Cette affaire de l’îlot de chaleur est en effet un enjeu crucial. On le sait, le “gradient de température” ville-milieu rural, autrement dit la différence de température moyenne entre le centre-ville et la campagne voisine est de plus en plus important dans les villes. Il atteint à Athènes pas moins de 10°C (source : Heat Island Group) !

On l’a dit, il faut intégrer dans son raisonnement tous les effets thermiques liés au bâtiment lui-même, mais on le voit, le bâtiment n’est pas tout seul.  Il faut aussi tenir compte des alentours. Et quand les alentours peuvent jouer à 10°C près, on n’est plus dans le simple détail.

Au fond, pour un architecte, tenir compte des alentours, c’est  exactement comme lorsqu’il pense à l’esthétique de son projet en simulant dans ses plans la façon dont celui-ci s’intégrera dans le paysage. 

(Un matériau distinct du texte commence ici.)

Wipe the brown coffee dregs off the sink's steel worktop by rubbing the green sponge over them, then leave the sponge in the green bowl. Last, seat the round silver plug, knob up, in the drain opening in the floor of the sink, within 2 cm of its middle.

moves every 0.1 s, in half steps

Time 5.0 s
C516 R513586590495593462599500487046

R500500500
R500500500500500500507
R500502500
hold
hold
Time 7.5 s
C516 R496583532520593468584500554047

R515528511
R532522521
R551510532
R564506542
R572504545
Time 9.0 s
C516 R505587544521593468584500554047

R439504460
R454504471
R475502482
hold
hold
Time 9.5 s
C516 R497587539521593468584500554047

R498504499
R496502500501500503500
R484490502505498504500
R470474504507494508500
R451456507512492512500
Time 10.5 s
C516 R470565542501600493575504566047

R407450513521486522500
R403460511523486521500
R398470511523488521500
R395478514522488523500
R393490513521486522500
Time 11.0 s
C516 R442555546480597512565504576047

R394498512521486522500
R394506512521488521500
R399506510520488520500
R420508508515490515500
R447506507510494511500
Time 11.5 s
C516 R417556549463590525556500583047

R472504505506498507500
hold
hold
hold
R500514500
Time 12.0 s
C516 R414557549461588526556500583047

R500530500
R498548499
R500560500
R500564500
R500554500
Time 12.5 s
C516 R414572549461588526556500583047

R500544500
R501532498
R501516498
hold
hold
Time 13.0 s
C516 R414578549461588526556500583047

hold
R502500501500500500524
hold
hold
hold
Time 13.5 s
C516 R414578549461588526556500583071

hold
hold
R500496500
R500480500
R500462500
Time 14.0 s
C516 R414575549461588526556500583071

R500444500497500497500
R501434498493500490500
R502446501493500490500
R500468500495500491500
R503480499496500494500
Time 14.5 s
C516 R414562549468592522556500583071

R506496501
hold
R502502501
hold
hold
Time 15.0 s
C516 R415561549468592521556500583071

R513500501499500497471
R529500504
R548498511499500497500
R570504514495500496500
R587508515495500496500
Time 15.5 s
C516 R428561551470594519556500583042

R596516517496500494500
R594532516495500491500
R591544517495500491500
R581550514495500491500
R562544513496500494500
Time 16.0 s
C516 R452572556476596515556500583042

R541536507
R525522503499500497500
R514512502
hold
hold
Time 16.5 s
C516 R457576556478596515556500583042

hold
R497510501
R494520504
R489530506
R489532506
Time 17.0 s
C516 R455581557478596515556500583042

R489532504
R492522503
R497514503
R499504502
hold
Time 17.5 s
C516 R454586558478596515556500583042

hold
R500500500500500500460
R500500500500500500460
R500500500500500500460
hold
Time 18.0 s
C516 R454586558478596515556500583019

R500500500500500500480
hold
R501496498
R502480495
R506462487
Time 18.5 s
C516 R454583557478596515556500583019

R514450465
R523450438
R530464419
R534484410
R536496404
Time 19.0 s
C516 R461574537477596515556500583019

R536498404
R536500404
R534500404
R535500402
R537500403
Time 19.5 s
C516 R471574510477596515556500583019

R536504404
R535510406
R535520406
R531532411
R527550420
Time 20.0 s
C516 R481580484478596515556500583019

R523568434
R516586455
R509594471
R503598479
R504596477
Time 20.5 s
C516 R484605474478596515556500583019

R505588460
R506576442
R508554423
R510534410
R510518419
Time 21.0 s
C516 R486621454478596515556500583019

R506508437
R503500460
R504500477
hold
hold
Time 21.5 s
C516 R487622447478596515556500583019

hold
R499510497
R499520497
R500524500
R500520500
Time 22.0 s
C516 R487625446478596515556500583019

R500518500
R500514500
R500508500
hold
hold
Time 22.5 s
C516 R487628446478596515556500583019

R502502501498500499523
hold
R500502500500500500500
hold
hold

Dans ce cas, il se demandera quelles sont les courbes ou les choix de matériaux qui s’imposent au projet à cause des maisons du voisinage. Il se demandera, également, à l’ inverse,  quelles  formes il peut, par la personnalité et la force de son futur projet, imposer à ce même paysage pour le faire évoluer…. 

Pour l’effet climatique, il doit raisonner de la même façon. D’un côté, il va étudier les échanges thermiques qui se produiront avec son environnementExemple : la réflexion du rayonnement solaire imposée par de grands immeubles en verre dans le voisinage pourra avoir un effet très important. Il faudra se demander quels végétaux pourront résister à cela et trouver son inspiration dans les déserts les plus arides.

D’un autre côté, il doit décider du “combat” qu’il convient de mener pour rendre plus vivable non seulement le bâtiment lui-même mais le quartier tout entier.  La végétation doit-elle être intense, légère ? Quelle rôle doit jouer l’eau ? Etc.

Raisonner “système complet” consiste donc bien sûr à rêver au scénario idéal. Plus un bâtiment se trouve dans un environnement où les toitures et terrasses végétalisées sont nombreuses et où les rues sont bordées d’arbres et remplis de trottoirs eux aussi végétalisés, moins l’effet îlot de chaleur sera prégnant et plus l’effet rafraîchissant et la stratégie bioclimatique de chaque bâtiment profitera à tous. 
Il s’agit donc de contribuer, avec chaque nouveau projet, à ce scénario idéal.

Le phénomène d’évapo-transpiration

Pour cela, l’architecte s’appuiera principalement, on l’a dit, sur le phénomène d’évapo-transpiration.

Son intérêt en termes d’économies d’énergie est évident.

Pour évaporer 1m3 d’eau, il faut 680 kWh. Cette énergie est prélevée au système . Celui-ci perd donc aussitôt en température. C’est le même résultat lorsqu’un corps humain, sous l’effet de la chaleur, émet de la sueur. La température du corps baisse.
Quand on sait qu’un mètre carré de gazon peut évaporer 5 litres d’eau par jour, on comprend l’effet de régulation de la température que peut avoir une toiture végétalisée.

Les facteurs qui jouent pour l’évapo-transpiration

Il n’en reste pas moins vrai que l’évapo-transpiration est fonction de quantité de facteurs (le rayonnement reçu, la température de l’air, la vitesse du vent, l’humidité de l’air et bien sûr l’espèce végétale choisie). Certains de ces facteurs seront systématiquement favorables à l’effet “rafraîchissant”, d’autres le seront moins. Il ne suffit donc pas de dire : “on va mettre des plantes sur le toit, on les fait transpirer et tout ira mieux”.
Ce n’est pas si simple, la conception du toit végétalisé est donc primordiale.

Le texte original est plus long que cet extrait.